Is This Important? Why Or Why Not?

I have actually attempted to avoid writing about Hillary Clinton’s emails. However, when new information comes out, I feel obligated to say something. One recent bit of new information is the State Department Inspector General‘s report on Secretary of State Clinton’s email server.

On Wednesday, The Los Angeles Times posted an article about Mrs. Clinton’s email server that included the following:

Clinton has long said she used a personal email server solely as a matter of “convenience.” But the result wasn’t very convenient; because of State Department spam filters, Clinton’s emails weren’t getting through to her own department. According to the report, when an aide proposed giving her a government email address, Clinton agreed, but added: “I don’t want any risk of the personal being accessible.”

Clinton has emphasized that the law did not prohibit her from using personal email for official business – and that’s true. But the inspector general notes that State Department rules required her to get permission to use a personal server, and she never complied.

And Clinton has said she turned over all her business-related emails as soon as the State Department asked for them. The inspector general says her submission of documents was “incomplete” and later than the law requires.

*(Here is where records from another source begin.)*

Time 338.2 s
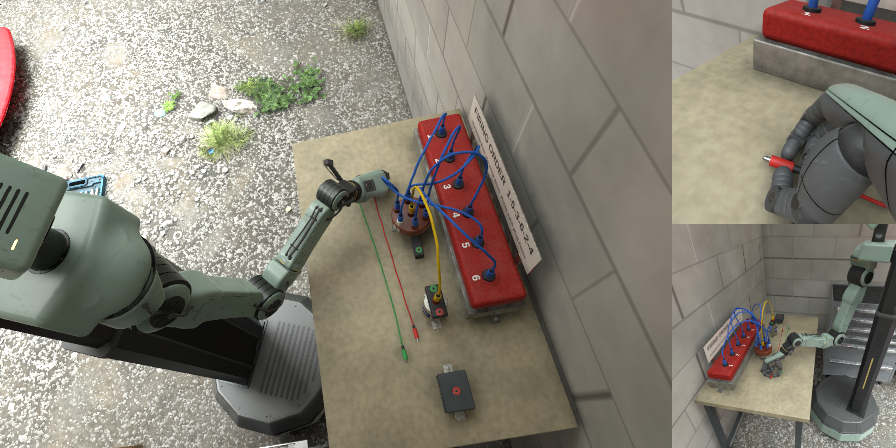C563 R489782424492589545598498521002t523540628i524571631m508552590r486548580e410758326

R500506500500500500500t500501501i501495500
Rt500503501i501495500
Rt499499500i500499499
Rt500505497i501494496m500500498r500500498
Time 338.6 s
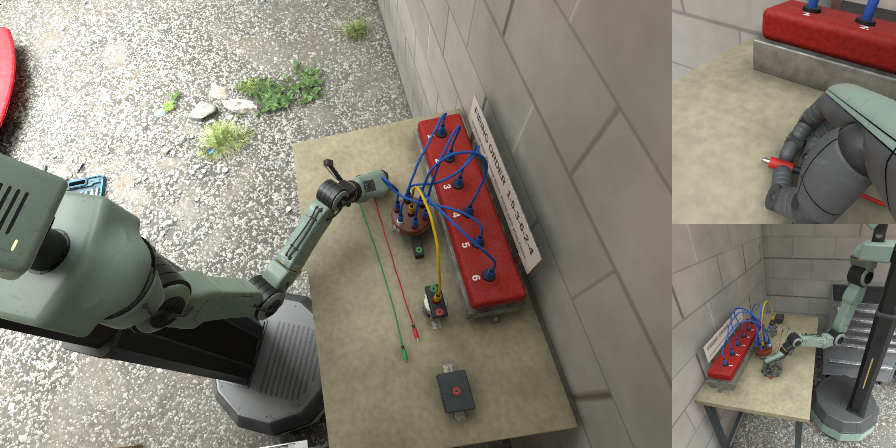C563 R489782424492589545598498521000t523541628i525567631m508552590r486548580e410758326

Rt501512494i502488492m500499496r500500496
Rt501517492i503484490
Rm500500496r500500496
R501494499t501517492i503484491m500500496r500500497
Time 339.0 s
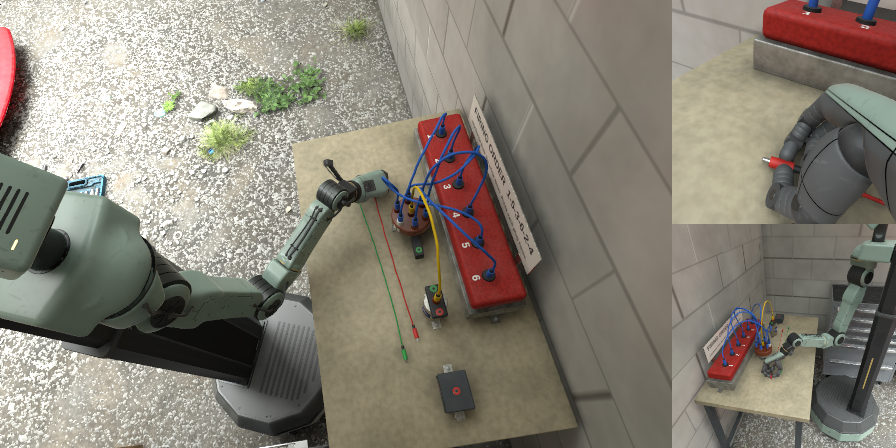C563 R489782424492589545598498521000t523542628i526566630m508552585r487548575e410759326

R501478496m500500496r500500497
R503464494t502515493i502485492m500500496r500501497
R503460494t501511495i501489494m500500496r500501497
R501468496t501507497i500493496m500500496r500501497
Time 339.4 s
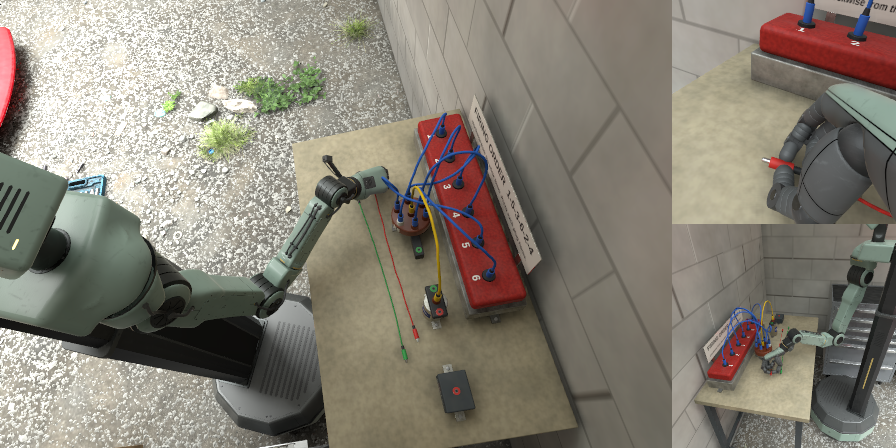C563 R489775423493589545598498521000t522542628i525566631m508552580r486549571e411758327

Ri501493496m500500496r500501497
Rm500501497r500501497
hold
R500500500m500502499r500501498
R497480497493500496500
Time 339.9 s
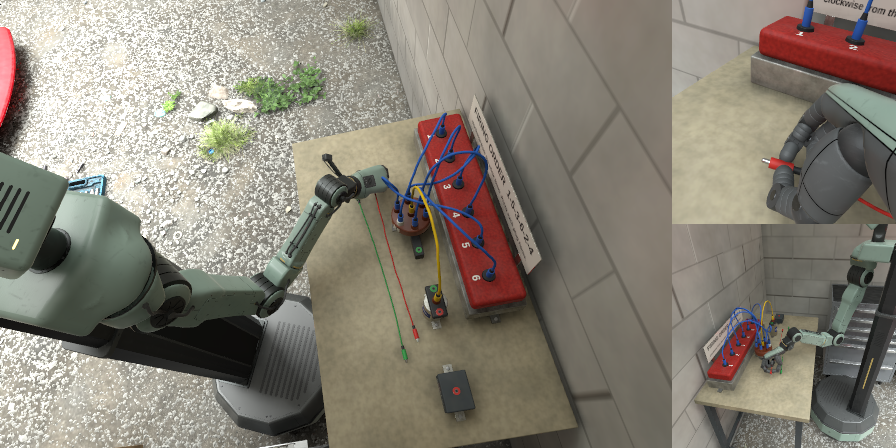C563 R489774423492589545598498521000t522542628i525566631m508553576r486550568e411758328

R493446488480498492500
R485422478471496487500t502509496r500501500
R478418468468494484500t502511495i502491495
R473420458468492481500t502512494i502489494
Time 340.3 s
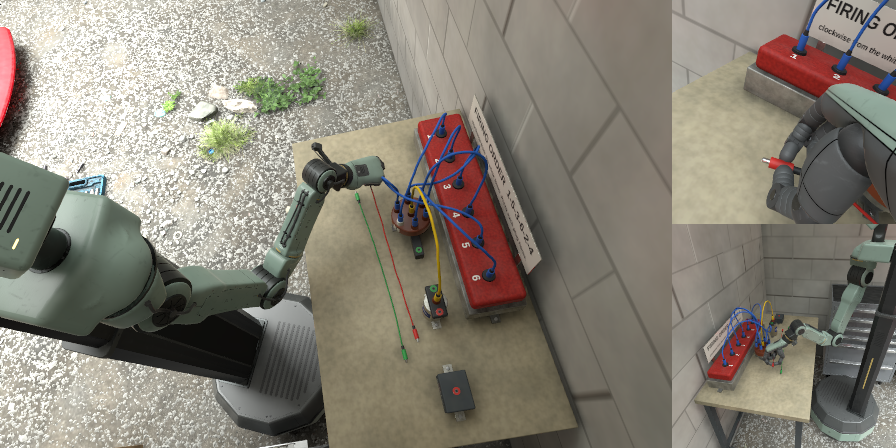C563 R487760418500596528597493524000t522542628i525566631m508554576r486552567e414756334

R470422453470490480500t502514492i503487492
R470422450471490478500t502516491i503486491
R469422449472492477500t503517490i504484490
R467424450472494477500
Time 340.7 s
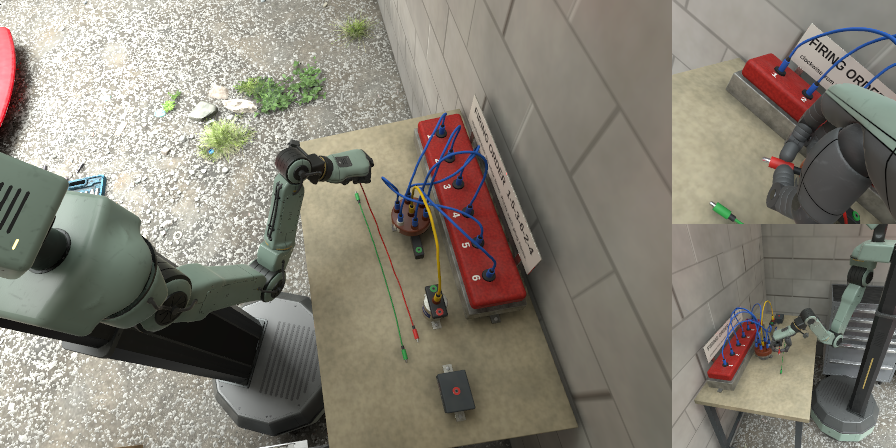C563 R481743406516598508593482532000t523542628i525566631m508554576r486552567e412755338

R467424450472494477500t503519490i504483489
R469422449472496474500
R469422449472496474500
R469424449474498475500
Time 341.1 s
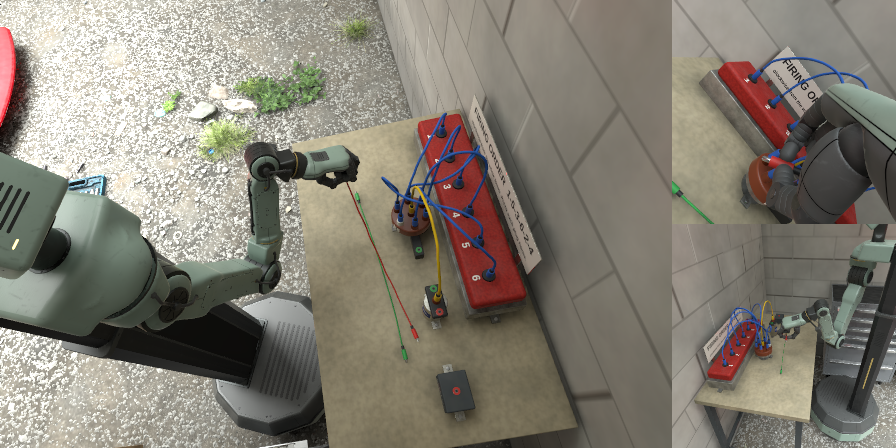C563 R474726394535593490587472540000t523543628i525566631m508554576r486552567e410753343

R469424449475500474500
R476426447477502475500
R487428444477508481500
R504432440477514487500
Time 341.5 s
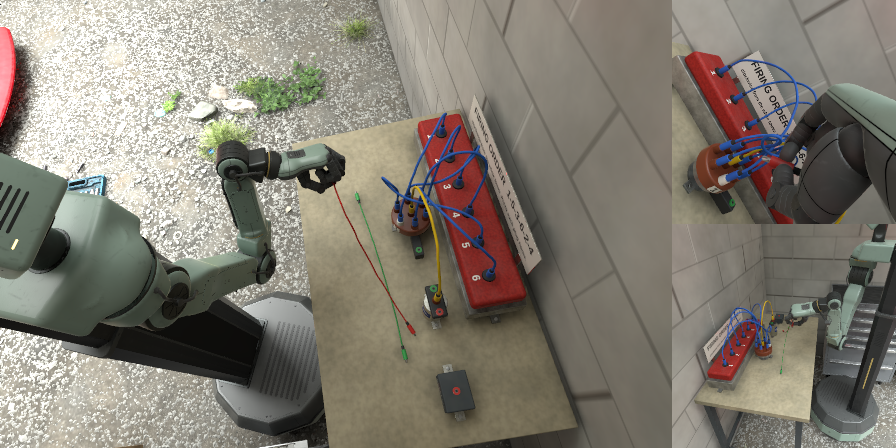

On May 28, The Washington Post reported:

Clinton initially sought to downplay the report as old news. “It’s the same story,” she told Univision anchor Maria Elena Salinas. “Just like previous secretaries of state, I used a personal email. Many people did. It was not at all unprecedented.

Except that it was. While other secretaries of state had used personal email addresses, none of them had exclusively done so. And as Helderman and Hamburger noted, the State Department IG report scolded Clinton not only for using the email address exclusively but also for slow-walking the release of those emails to the State Department.

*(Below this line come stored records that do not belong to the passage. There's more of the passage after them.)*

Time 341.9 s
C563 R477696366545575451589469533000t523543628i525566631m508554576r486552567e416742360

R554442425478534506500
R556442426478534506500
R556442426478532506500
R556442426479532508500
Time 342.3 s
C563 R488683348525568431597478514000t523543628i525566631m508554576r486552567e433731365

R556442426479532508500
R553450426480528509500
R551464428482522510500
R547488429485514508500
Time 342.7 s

Judicial Watch recently posted a download of an education panel they hosted on March 23 about Hillary Clinton’s emails. Judicial Watch is an organization that has been working toward more transparent government for a number of years. They have held both Republican and Democratic administrations accountable. Their panel included Jason Leopold, an investigative reporter for Vice News, Joe diGenova, attorney and former U.S. attorney, Dan Metcalfe, head of the Collaboration on Government Secrecy for the AU law school; a non-partisan educational project devoted to openness in government, freedom of information, government transparency, and a study of government secrecy in the United States and internationally, Tom Fitton, president of Judicial Watch, and Michael Bekesha, an attorney for Judicial Watch.

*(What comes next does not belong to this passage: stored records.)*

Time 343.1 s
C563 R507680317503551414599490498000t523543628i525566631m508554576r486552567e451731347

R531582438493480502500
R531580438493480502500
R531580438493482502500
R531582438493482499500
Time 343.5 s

The report is twenty-four pages long. Here is one excerpt:

Joe diGenova stated: 

I believe Mrs. Clinton decided from the beginning of her tenure as a constitutional officer — she is a constitutional officer — that she would procure a server with the assistance of the State Department, including having them install it in her home in Chappaqua. When she did that, Chappaqua became the State Department. Those records were in fact in the possession of the United States government at that point. I am going to be fascinated by the argument she is going to make that they were not. She moved the secretary’s office from Foggy Bottom to Chappaqua. There is simply no disputing that. She made a decision that her business would be conducted on that server. That was her decision. It wasn’t anybody else’s decision. When she did that, she transferred federal records into that house and into that server. They may very well argue whatever they want to argue about it, but I think they are going to have a really tough time convincing anybody those were not government records from day one in her possession in that place. What is crucial, is that nobody knows what she ordered deleted. Her representations are irrelevant. They mean nothing. They are of limited evidentiary value, given the scheme that was worked out here to deny access and to deny information.

It does matter that Mrs. Clinton used a private server. The server was not encrypted, and many people who understand computers have stated that it would have been very easy to hack into that server. On May 25th, NBC News reported that Guccifer, a known hacker, claimed that he had broken into Mrs. Clinton’s server. That has not yet been proven, so we will wait for further news.

If you check the sources on this story, you will see that this is not simply the right-wing press reporting on Hillary Clinton’s emails. There is a genuine problem here, and the truth matters. This story shouldn’t be about the election, but because Mrs. Clinton is running for President, it seems to be that way. The story is actually about whether or not all Americans are treated equally under the law. Whether or not that is true remains to be seen.